The peanuts went last

The last big mongo curbside deposit here was in November. Clean packing materials, both bubble-wrap and Styrofoam peanuts, did not go early this time around. We hadn’t accumulated much, since consumer activity has been on the low side here. We’re clearing stuff out because with SxSW on the horizon visitors will proliferate and they’ve already begun arriving. We need space!

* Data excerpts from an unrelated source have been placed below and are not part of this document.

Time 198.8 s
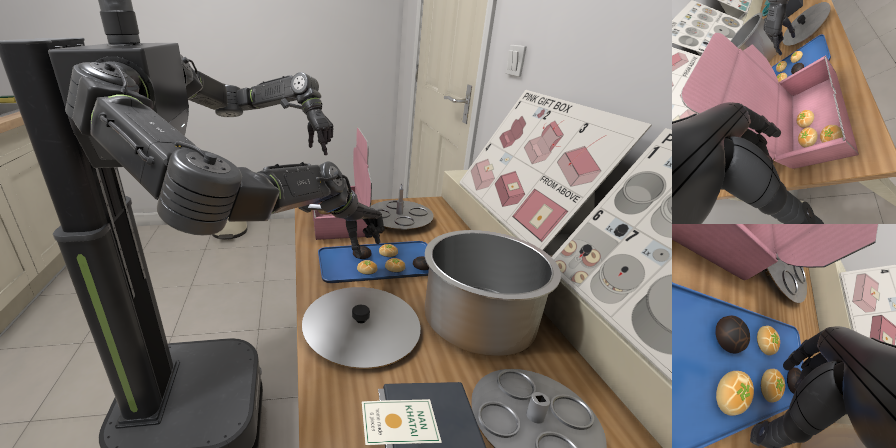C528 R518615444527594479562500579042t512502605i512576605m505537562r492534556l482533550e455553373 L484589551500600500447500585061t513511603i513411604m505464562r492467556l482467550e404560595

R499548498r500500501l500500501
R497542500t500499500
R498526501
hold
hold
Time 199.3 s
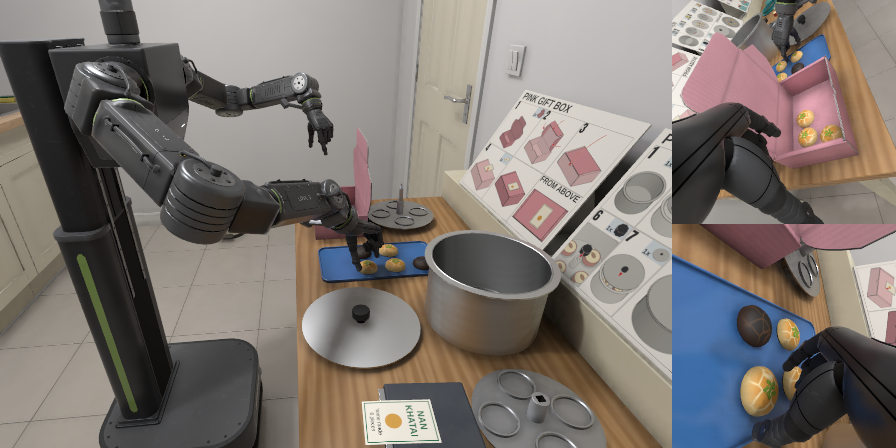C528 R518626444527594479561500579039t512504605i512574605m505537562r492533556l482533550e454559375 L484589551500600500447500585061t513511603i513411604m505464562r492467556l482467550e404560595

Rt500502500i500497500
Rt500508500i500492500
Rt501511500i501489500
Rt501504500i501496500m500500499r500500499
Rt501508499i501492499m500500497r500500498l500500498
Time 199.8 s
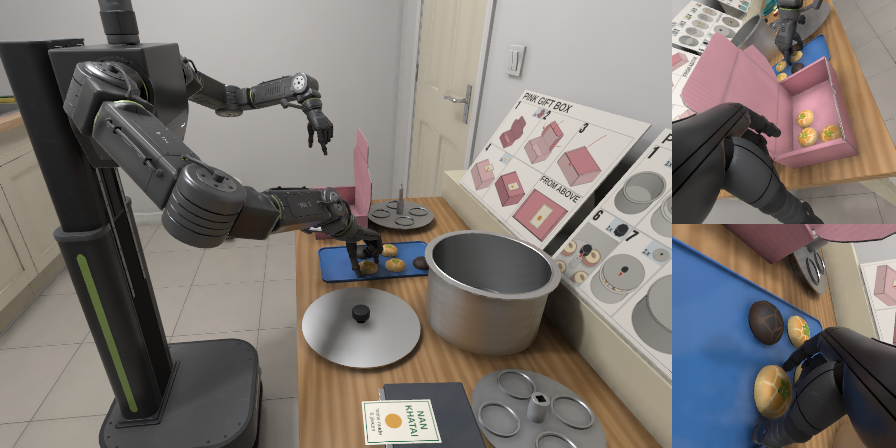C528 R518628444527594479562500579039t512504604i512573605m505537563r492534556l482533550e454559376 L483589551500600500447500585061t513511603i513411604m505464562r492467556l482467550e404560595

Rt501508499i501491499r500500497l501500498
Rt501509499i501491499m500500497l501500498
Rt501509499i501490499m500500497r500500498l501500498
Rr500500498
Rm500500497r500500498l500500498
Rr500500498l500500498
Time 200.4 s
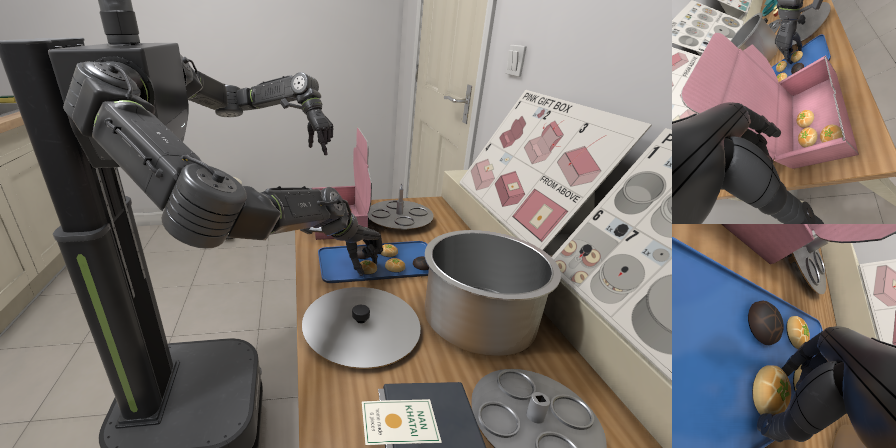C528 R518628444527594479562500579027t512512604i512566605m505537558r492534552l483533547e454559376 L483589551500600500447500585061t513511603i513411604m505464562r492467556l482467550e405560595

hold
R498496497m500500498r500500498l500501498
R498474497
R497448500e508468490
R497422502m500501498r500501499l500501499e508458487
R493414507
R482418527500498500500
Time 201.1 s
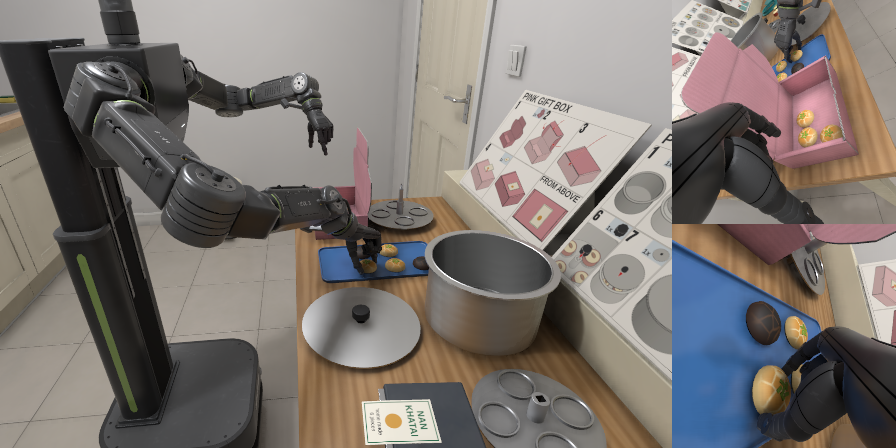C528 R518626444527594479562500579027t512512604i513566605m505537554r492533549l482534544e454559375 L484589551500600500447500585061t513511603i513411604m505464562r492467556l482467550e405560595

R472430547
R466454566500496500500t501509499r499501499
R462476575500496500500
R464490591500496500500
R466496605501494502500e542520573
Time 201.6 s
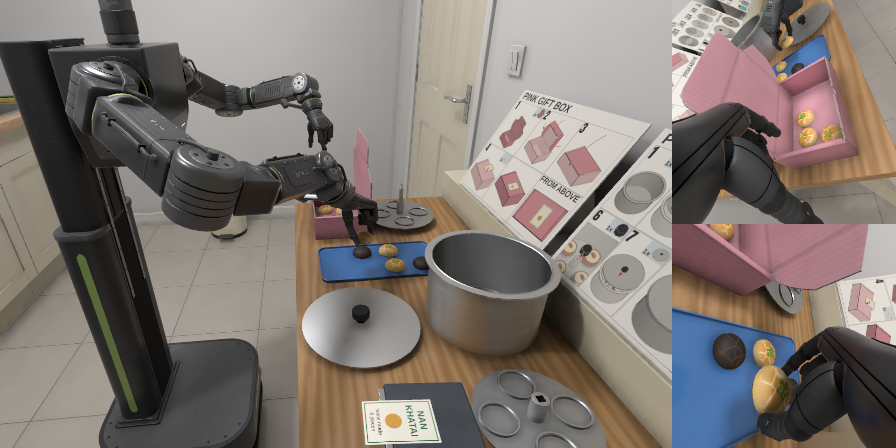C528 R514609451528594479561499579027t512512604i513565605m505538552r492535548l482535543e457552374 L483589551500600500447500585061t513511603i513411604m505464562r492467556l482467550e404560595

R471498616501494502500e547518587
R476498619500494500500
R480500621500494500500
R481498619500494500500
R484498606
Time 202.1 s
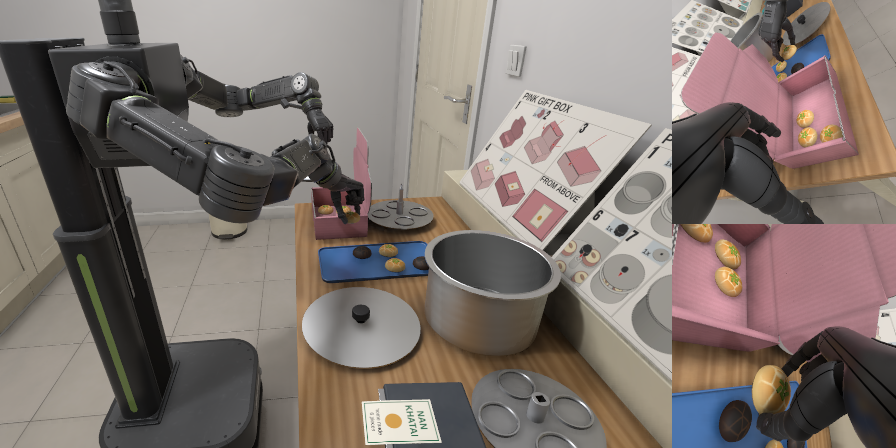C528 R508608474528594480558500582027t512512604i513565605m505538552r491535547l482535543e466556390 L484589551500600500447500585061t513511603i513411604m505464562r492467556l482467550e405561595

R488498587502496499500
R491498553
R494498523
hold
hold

Don’t ask why all these slick periodicals are here to be disposed of. Here’s the order in which they went, starting at about nine this morning: (1) four different kinds of TV, music, and telenovela magazines in Spanish went right away to two guys in a pickup with well-used wheelbarrows in the back; (2) Woman’s Day and Family Circle all in one go; (3) Paper and Interview to a guy on a bike wearing a beret and sunglasses; (4) clothes and shopping mags, all to women, in several installments, sometimes to women on foot walking dogs; (5) house-porn, otherwise known as shelter mags; (6) Harper’s but not Atlantic; (7) business and news pubs from the last two weeks; (8) New Mexico magazine; (9) some Granta issues and a couple of other paperbacks, all to the same guy; (10) Consumer Reports and PC Magazine, both to a guy on a nice little Triumph motorcycle; (11) Gourmet to a guy pushing a not-fancy stroller; (12) The Atlantic issues, to a guy in a new Dodge truck; (13) finally, the Rolling Stone, to a person not seen; and (14) New Yorker issues to a person not seen. Nobody wants Texas Monthly so far.

And that’s the only periodical left. They’d all been sorted and placed in low-sided containers so that, without being visible to the takers, we could see who took what from where my friend and I were hanging out. Some took the cartons and sacks. Some removed the giant “FREE” signs painted on streamers that came from an old roll of copy-machine paper painted with poster paint; others just took the signs along with the carton or sack to which they were stapled.

It’s a bit surprising that nobody just took everything all at once to see what it would bring at Half Price Books. I thought that would happen in November, the first time I tried this, but not then, either. Austinites still read, and they’re not greedy.

1 Comment so far

  1. M Sinclair Stevens (unregistered) on March 14th, 2006 @ 12:05 pm

    Thanks for the suggestion. We were cleaning up the garage (moving things from one stack to another) when I noticed the huge box of packing peanuts that have collected over years of mail-ordering. It’s definitely in the category of “too useful to throw away, but what are we going to do with it?”

    Then I remembered this post, took a marker and wrote “FREE clean styo packing peanuts” on the box, and put it next to the front sidewalk. A couple of hours later, the box was gone. Yay!